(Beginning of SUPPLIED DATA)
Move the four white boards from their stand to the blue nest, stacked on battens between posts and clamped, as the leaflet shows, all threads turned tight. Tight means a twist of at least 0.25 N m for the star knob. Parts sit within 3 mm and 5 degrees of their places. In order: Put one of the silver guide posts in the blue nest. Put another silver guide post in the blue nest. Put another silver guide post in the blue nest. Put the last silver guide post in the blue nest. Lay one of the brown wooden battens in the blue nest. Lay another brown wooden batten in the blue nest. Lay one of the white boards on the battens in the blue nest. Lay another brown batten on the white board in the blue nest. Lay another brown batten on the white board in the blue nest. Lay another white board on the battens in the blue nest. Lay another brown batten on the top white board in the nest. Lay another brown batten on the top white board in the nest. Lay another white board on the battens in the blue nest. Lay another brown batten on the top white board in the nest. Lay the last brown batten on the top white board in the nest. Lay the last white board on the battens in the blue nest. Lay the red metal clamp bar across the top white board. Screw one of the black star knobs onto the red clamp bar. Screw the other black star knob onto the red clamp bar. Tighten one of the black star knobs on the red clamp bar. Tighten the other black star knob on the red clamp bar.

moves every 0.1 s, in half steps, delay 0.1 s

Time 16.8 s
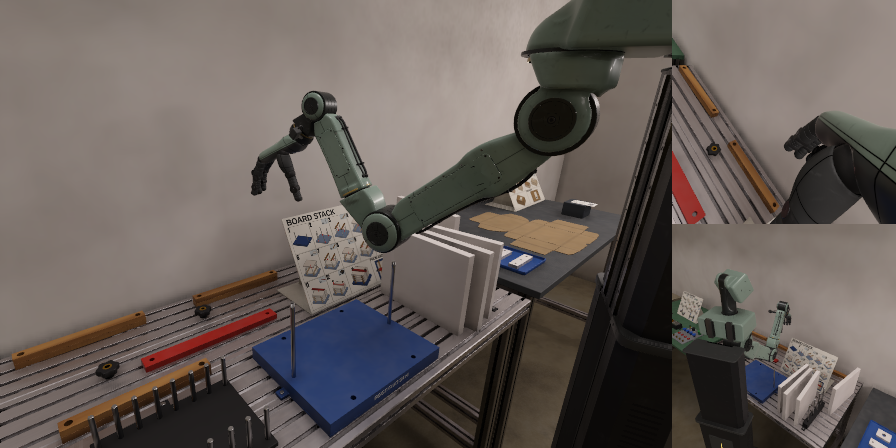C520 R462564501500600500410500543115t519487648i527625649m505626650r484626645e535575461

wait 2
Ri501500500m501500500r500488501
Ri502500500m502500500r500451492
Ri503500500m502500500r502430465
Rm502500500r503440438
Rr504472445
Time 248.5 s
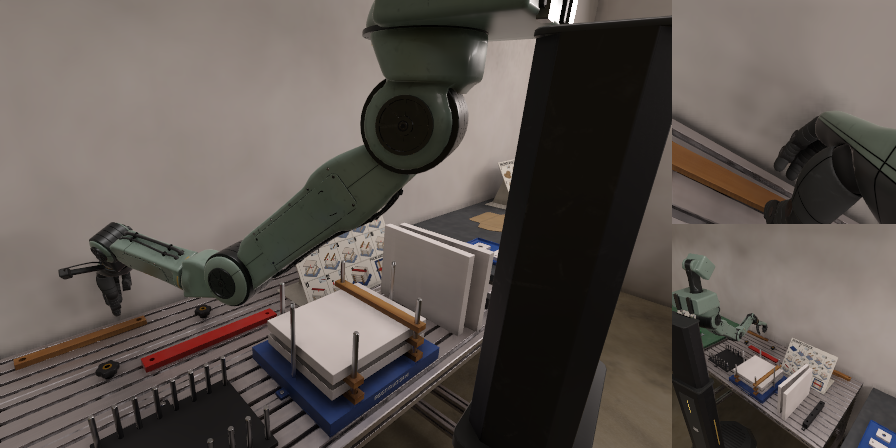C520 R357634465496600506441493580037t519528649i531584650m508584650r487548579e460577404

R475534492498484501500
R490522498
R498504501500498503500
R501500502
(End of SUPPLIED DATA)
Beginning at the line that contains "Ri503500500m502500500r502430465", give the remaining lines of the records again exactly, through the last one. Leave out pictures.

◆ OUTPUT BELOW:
Ri503500500m502500500r502430465
Rm502500500r503440438
Rr504472445
Time 248.5 s
C520 R357634465496600506441493580037t519528649i531584650m508584650r487548579e460577404

R475534492498484501500
R490522498
R498504501500498503500
R501500502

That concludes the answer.